«Ну наконец-то!» — воскликнули 9 октября все, кто давно уже находил нынешнего нобелиата по литературе заслуживающим и этой награды, и сопутствующего ей внимания. Вопрос был лишь в том, кто из ныне здравствующих великих венгров получит премию первым — Ласло Краснахоркаи или Петер Надаш, которого тоже прочили в нобелиаты издавна и выдвигали на премию не раз; в шорт-листе 2025 года его не было. Вот вопрос как бы и закрылся, и победа Краснахоркаи столь же радует, сколь и обидно за Надаша, которому, наверное, теперь уже Нобелевской не дадут.

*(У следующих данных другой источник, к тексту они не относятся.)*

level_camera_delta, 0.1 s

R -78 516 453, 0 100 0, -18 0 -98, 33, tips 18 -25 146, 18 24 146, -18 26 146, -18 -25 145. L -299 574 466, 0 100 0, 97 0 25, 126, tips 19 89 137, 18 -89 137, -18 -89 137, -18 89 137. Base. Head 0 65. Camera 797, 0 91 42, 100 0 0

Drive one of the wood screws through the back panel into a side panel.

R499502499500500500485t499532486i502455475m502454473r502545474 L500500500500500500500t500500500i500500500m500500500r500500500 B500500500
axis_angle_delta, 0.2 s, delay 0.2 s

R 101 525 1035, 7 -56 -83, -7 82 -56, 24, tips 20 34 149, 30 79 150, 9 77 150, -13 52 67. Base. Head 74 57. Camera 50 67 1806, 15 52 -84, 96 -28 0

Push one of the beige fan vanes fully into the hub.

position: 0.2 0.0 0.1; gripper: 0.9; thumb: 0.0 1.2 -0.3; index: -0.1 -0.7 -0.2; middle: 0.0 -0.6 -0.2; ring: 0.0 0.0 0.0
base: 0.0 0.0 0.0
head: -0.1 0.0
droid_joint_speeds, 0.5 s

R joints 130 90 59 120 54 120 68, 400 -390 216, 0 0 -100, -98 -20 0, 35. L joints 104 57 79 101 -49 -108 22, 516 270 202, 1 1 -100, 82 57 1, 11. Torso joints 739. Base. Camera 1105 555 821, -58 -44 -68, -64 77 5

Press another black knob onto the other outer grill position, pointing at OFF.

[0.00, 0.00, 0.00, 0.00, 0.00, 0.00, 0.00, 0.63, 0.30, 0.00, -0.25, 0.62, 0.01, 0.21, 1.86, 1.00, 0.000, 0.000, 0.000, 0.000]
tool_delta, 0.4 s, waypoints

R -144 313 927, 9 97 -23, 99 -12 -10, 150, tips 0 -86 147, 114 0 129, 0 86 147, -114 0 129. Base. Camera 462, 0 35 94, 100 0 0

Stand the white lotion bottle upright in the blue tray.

Но Краснахоркаи, второй после Имре Кертеса (2002) венгерский нобелевский лауреат по литературе, несомненно, награды достоин.
Понятно, что премия, а особенно Нобелевская, — жест символический и привязанный к множеству разных условий и условностей, из которых — дерзну ли сказать? — далеко не все, собственно, литературны. И тем не менее присуждение ее Краснахоркаи (автору текстов, устроенных весьма сложно) позволяет надеяться на то, что читательское внимание будет привлечено не только (а бог даст, и не в первую очередь) к тому, что становится для литературы поводом и порождающим стимулом, — к так называемой жизни с ее по преимуществу социальными обстоятельствами, — а к самой литературе, к устройству текста, к его крупным и мелким структурам, к слову как самоценному событию. К тому, грубо говоря, что и зачем писатель из всей этой тяжести недоброй делает. Как он превращает ее в материал для эстетически значимой рефлексии, а тем самым и для понимания человека в целом. Человека вообще, а не только того, кто был застигнут и сформирован восточноевропейскими обстоятельствами разной степени непреодолимости, здешним опытом с его своеобразными требованиями, ограничениями и травмами.
Конечно, Краснахоркаи говорит прежде всего о человеке этого типа.